Probabilistic Interpolation: Regression Kriging

Big Idea

Plain kriging uses the spatial structure of the response variable itself to make predictions. That works well, but it ignores something we often have access to: variables that are cheap to measure everywhere and that correlate with the thing we care about. Distance to a river, elevation, soil type, and land cover can all be derived from GIS or remote sensing data across an entire study area, even when your expensive response variable is only measured at a handful of sample points. Regression kriging (RK) combines a regression model using those covariates with kriging of the regression residuals, giving you better predictions than either approach alone.

Packages

The gstat(Pebesma and Graeler 2026) package is your friend. But we will need some of our recent collaborators as well including terra(Hijmans 2026) and tidyterra(Hernangómez 2023), plus sf(Pebesma 2026) and tidyverse(Wickham 2023) for the usual data wrangling. We’ll use cowplot(Wilke 2025) to arrange plots at the end.

Code

library(tidyverse)
library(sf)
library(terra)
library(tidyterra)
library(gstat)
library(cowplot)

Overview of Regression Kriging

The basic idea is a two-step process. First, fit an OLS regression of your response variable on whatever covariates you have available at both your sample locations and your prediction grid. Second, take the residuals from that regression, fit a variogram to them, and krige those residuals across the prediction grid. The final RK prediction at any location is the OLS fitted value plus the kriged residual:

\[\hat{Z}_{RK}(s_0) = \hat{Z}_{OLS}(s_0) + \hat{\varepsilon}(s_0)\]

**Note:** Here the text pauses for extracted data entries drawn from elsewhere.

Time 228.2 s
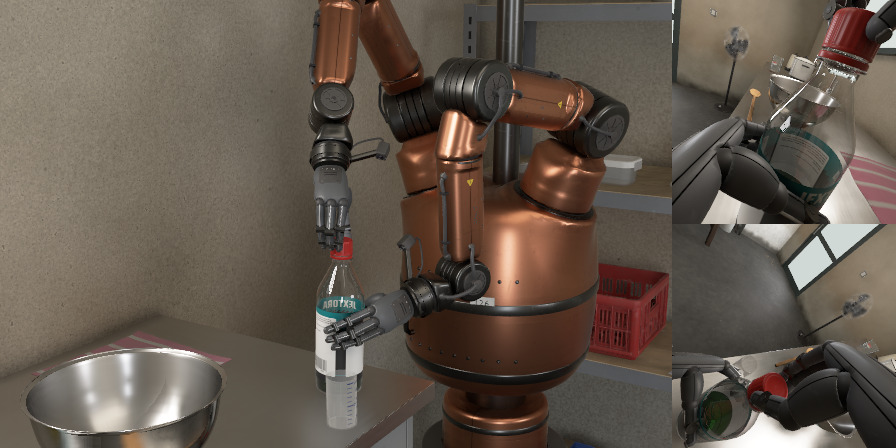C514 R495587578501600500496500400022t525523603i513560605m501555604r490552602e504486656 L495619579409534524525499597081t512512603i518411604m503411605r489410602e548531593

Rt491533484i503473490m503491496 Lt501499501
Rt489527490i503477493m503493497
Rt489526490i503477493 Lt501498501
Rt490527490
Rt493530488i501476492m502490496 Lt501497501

The OLS surface captures the broad, covariate-driven trend: lead is higher near the river and falls off with distance. In geostatistics, this large-scale spatially varying mean is called the trend, not a trend over time but a systematic variation across space driven by covariates. The kriged residual surface captures the local spatial deviations from that trend, the pockets where lead is a bit higher or lower than the covariates alone would predict, based on what we observe at nearby sample points. Adding them together gives a prediction that is informed by both the large-scale drivers and the local spatial structure.

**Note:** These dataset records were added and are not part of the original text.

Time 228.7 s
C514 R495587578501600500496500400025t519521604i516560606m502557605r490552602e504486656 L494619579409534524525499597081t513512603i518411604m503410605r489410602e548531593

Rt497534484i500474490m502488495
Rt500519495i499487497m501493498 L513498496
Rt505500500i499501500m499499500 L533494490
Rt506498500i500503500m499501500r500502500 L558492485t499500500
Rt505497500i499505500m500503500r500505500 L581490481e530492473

The residuals from the OLS model represent the spatial variation that the covariates couldn’t explain. If those residuals are spatially autocorrelated (and they often are), kriging can extract useful information from their spatial structure. In a standard OLS setting, autocorrelated residuals are a problem because they violate the independence assumption. In RK, they’re an opportunity.

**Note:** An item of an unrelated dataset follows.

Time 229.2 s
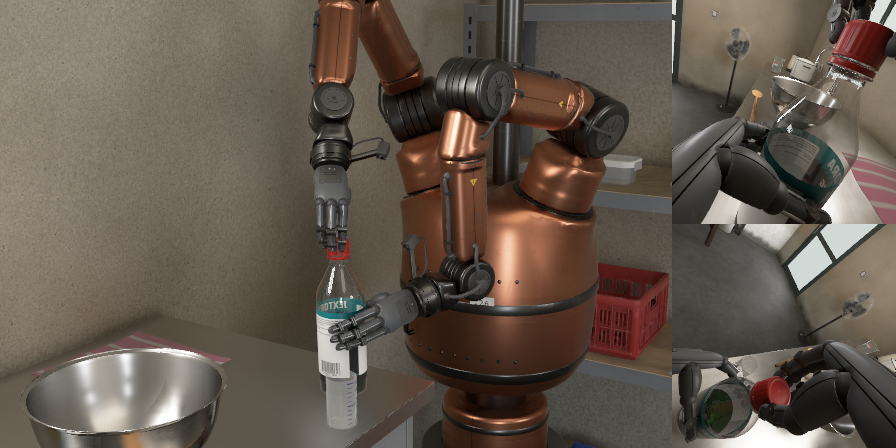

RK is used more and more commonly now that cheap and powerful covariates can be derived from remote sensing and GIS data. Elevation grids, land cover maps, distance-to-feature layers: if it predicts your response and you have it everywhere, it can go in the model.

Note

If you want a refresher on how to fit an OLS model and then apply it to new data with predict, see the Predicting New Data aside. That pattern is the foundation of the RK workflow.

Back to the Netherlands

Let’s look at a worked example of RK using, you guessed it, the Meuse River data. I’m pretty sick of these data but they are familiar to us. We’ve spent several chapters working with meuse2 (the point measurements) and meuse.grid2 (the prediction grid). Now we’re going to use meuse.grid2 for something beyond just holding target coordinates - we’re going to pull covariates from it directly onto our point data. That’s what makes RK possible here.

The Data

meuse2 has coordinates and metal concentrations. meuse.grid2 has terrain variables, land cover, and river distance at every grid cell. To build a regression model for lead at the sample points, we need river_dist_m at the point locations. st_join() with st_nearest_feature handles that - it matches each sample point to its nearest grid cell and pulls the column across.

Code

meuse2 <- readRDS("data/meuse2.Rds")
meuse.grid2 <- readRDS("data/meuse.grid2.Rds")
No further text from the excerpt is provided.